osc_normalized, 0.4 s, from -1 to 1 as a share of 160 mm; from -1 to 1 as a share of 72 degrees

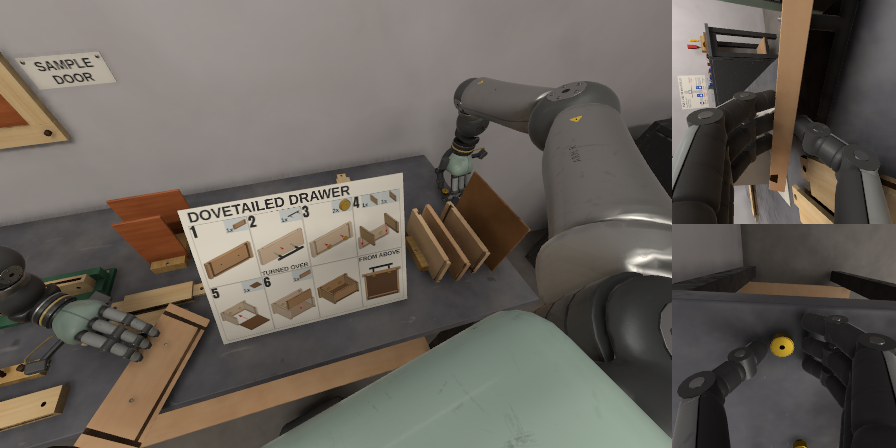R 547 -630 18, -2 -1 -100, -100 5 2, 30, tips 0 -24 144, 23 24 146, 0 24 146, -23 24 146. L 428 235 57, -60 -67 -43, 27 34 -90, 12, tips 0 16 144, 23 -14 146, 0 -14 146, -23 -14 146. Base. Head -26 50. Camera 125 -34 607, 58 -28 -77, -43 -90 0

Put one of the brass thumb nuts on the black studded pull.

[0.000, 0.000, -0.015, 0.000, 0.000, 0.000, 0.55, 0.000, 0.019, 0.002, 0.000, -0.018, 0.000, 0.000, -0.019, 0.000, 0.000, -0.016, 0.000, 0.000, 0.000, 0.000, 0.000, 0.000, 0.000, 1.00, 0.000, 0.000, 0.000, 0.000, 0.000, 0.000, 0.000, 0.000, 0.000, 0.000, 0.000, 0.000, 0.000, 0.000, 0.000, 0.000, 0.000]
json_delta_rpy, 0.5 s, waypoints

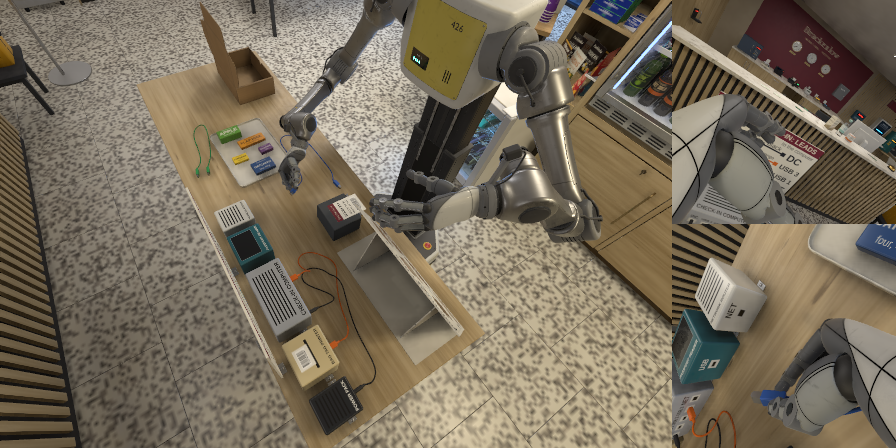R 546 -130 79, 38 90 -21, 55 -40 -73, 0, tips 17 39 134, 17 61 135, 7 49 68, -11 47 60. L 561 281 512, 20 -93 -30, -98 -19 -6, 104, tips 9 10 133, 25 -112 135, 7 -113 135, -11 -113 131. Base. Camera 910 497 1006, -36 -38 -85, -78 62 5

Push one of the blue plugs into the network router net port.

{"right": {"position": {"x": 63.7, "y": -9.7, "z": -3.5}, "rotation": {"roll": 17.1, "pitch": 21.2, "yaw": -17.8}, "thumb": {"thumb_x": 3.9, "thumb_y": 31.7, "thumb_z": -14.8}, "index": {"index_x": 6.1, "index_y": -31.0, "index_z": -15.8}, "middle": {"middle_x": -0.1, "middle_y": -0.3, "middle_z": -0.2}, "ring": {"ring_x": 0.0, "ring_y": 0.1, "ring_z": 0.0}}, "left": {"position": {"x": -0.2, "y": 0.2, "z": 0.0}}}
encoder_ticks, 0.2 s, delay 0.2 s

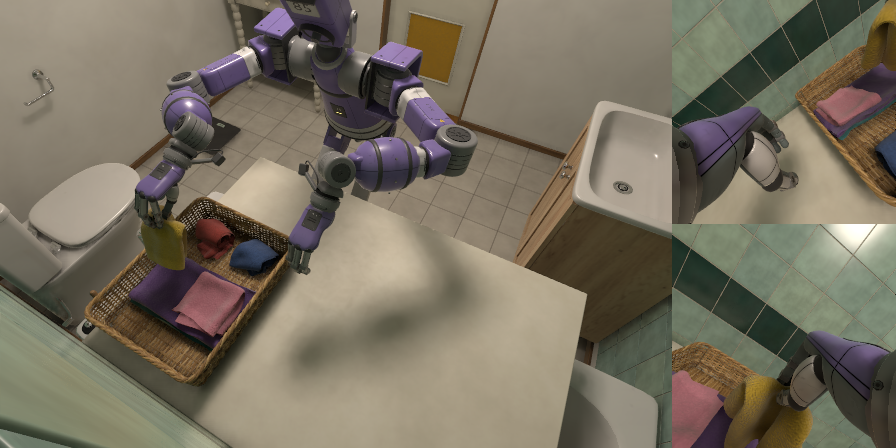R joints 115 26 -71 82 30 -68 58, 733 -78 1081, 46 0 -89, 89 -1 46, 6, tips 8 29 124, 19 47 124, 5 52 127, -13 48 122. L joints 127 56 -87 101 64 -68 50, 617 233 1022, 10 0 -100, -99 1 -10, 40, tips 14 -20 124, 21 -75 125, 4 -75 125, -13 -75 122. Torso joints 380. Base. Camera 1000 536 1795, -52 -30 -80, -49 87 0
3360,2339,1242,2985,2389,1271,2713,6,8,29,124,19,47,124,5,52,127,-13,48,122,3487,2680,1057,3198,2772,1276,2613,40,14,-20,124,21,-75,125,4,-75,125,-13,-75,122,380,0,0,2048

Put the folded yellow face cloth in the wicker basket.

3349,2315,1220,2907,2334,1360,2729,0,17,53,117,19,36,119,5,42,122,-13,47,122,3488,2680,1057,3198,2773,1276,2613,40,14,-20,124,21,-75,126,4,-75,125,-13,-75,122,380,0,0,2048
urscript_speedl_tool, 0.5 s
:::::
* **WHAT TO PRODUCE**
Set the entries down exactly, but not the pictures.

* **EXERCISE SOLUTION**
osc_normalized, 0.4 s, from -1 to 1 as a share of 160 mm; from -1 to 1 as a share of 72 degrees

R 547 -630 18, -2 -1 -100, -100 5 2, 30, tips 0 -24 144, 23 24 146, 0 24 146, -23 24 146. L 428 235 57, -60 -67 -43, 27 34 -90, 12, tips 0 16 144, 23 -14 146, 0 -14 146, -23 -14 146. Base. Head -26 50. Camera 125 -34 607, 58 -28 -77, -43 -90 0

Put one of the brass thumb nuts on the black studded pull.

[0.000, 0.000, -0.015, 0.000, 0.000, 0.000, 0.55, 0.000, 0.019, 0.002, 0.000, -0.018, 0.000, 0.000, -0.019, 0.000, 0.000, -0.016, 0.000, 0.000, 0.000, 0.000, 0.000, 0.000, 0.000, 1.00, 0.000, 0.000, 0.000, 0.000, 0.000, 0.000, 0.000, 0.000, 0.000, 0.000, 0.000, 0.000, 0.000, 0.000, 0.000, 0.000, 0.000]
json_delta_rpy, 0.5 s, waypoints

R 546 -130 79, 38 90 -21, 55 -40 -73, 0, tips 17 39 134, 17 61 135, 7 49 68, -11 47 60. L 561 281 512, 20 -93 -30, -98 -19 -6, 104, tips 9 10 133, 25 -112 135, 7 -113 135, -11 -113 131. Base. Camera 910 497 1006, -36 -38 -85, -78 62 5

Push one of the blue plugs into the network router net port.

{"right": {"position": {"x": 63.7, "y": -9.7, "z": -3.5}, "rotation": {"roll": 17.1, "pitch": 21.2, "yaw": -17.8}, "thumb": {"thumb_x": 3.9, "thumb_y": 31.7, "thumb_z": -14.8}, "index": {"index_x": 6.1, "index_y": -31.0, "index_z": -15.8}, "middle": {"middle_x": -0.1, "middle_y": -0.3, "middle_z": -0.2}, "ring": {"ring_x": 0.0, "ring_y": 0.1, "ring_z": 0.0}}, "left": {"position": {"x": -0.2, "y": 0.2, "z": 0.0}}}
encoder_ticks, 0.2 s, delay 0.2 s

R joints 115 26 -71 82 30 -68 58, 733 -78 1081, 46 0 -89, 89 -1 46, 6, tips 8 29 124, 19 47 124, 5 52 127, -13 48 122. L joints 127 56 -87 101 64 -68 50, 617 233 1022, 10 0 -100, -99 1 -10, 40, tips 14 -20 124, 21 -75 125, 4 -75 125, -13 -75 122. Torso joints 380. Base. Camera 1000 536 1795, -52 -30 -80, -49 87 0
3360,2339,1242,2985,2389,1271,2713,6,8,29,124,19,47,124,5,52,127,-13,48,122,3487,2680,1057,3198,2772,1276,2613,40,14,-20,124,21,-75,125,4,-75,125,-13,-75,122,380,0,0,2048

Put the folded yellow face cloth in the wicker basket.

3349,2315,1220,2907,2334,1360,2729,0,17,53,117,19,36,119,5,42,122,-13,47,122,3488,2680,1057,3198,2773,1276,2613,40,14,-20,124,21,-75,126,4,-75,125,-13,-75,122,380,0,0,2048
urscript_speedl_tool, 0.5 s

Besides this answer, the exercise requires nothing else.